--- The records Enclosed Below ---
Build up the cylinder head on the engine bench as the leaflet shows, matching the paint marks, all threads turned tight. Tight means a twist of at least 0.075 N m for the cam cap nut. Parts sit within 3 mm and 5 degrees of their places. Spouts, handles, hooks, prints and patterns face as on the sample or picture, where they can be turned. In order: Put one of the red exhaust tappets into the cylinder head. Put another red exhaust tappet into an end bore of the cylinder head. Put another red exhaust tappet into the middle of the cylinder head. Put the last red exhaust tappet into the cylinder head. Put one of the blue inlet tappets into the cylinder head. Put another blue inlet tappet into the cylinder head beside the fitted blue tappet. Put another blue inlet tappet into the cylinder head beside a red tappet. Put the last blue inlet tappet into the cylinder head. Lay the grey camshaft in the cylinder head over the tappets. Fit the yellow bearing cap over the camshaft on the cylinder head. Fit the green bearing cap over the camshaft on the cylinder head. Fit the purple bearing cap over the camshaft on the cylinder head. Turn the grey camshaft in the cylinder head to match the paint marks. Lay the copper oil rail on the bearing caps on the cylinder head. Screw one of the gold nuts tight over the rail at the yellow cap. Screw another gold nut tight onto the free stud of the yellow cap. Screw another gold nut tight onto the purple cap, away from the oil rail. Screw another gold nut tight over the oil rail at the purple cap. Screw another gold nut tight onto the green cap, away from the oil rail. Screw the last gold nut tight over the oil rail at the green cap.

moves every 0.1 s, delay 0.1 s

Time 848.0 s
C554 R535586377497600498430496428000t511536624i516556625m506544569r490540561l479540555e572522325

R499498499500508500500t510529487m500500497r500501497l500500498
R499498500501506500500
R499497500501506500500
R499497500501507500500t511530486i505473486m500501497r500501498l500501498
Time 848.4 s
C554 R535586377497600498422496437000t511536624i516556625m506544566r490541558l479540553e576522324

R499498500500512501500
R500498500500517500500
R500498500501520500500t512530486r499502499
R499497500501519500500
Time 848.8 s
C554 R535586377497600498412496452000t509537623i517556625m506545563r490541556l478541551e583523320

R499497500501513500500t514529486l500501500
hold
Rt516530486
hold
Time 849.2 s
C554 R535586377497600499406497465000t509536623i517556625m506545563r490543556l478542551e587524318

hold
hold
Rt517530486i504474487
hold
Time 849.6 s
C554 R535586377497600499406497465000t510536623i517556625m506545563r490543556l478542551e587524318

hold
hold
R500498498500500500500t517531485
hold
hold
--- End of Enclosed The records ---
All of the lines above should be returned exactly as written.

Build up the cylinder head on the engine bench as the leaflet shows, matching the paint marks, all threads turned tight. Tight means a twist of at least 0.075 N m for the cam cap nut. Parts sit within 3 mm and 5 degrees of their places. Spouts, handles, hooks, prints and patterns face as on the sample or picture, where they can be turned. In order: Put one of the red exhaust tappets into the cylinder head. Put another red exhaust tappet into an end bore of the cylinder head. Put another red exhaust tappet into the middle of the cylinder head. Put the last red exhaust tappet into the cylinder head. Put one of the blue inlet tappets into the cylinder head. Put another blue inlet tappet into the cylinder head beside the fitted blue tappet. Put another blue inlet tappet into the cylinder head beside a red tappet. Put the last blue inlet tappet into the cylinder head. Lay the grey camshaft in the cylinder head over the tappets. Fit the yellow bearing cap over the camshaft on the cylinder head. Fit the green bearing cap over the camshaft on the cylinder head. Fit the purple bearing cap over the camshaft on the cylinder head. Turn the grey camshaft in the cylinder head to match the paint marks. Lay the copper oil rail on the bearing caps on the cylinder head. Screw one of the gold nuts tight over the rail at the yellow cap. Screw another gold nut tight onto the free stud of the yellow cap. Screw another gold nut tight onto the purple cap, away from the oil rail. Screw another gold nut tight over the oil rail at the purple cap. Screw another gold nut tight onto the green cap, away from the oil rail. Screw the last gold nut tight over the oil rail at the green cap.

moves every 0.1 s, delay 0.1 s

Time 848.0 s
C554 R535586377497600498430496428000t511536624i516556625m506544569r490540561l479540555e572522325

R499498499500508500500t510529487m500500497r500501497l500500498
R499498500501506500500
R499497500501506500500
R499497500501507500500t511530486i505473486m500501497r500501498l500501498
Time 848.4 s
C554 R535586377497600498422496437000t511536624i516556625m506544566r490541558l479540553e576522324

R499498500500512501500
R500498500500517500500
R500498500501520500500t512530486r499502499
R499497500501519500500
Time 848.8 s
C554 R535586377497600498412496452000t509537623i517556625m506545563r490541556l478541551e583523320

R499497500501513500500t514529486l500501500
hold
Rt516530486
hold
Time 849.2 s
C554 R535586377497600499406497465000t509536623i517556625m506545563r490543556l478542551e587524318

hold
hold
Rt517530486i504474487
hold
Time 849.6 s
C554 R535586377497600499406497465000t510536623i517556625m506545563r490543556l478542551e587524318

hold
hold
R500498498500500500500t517531485
hold
hold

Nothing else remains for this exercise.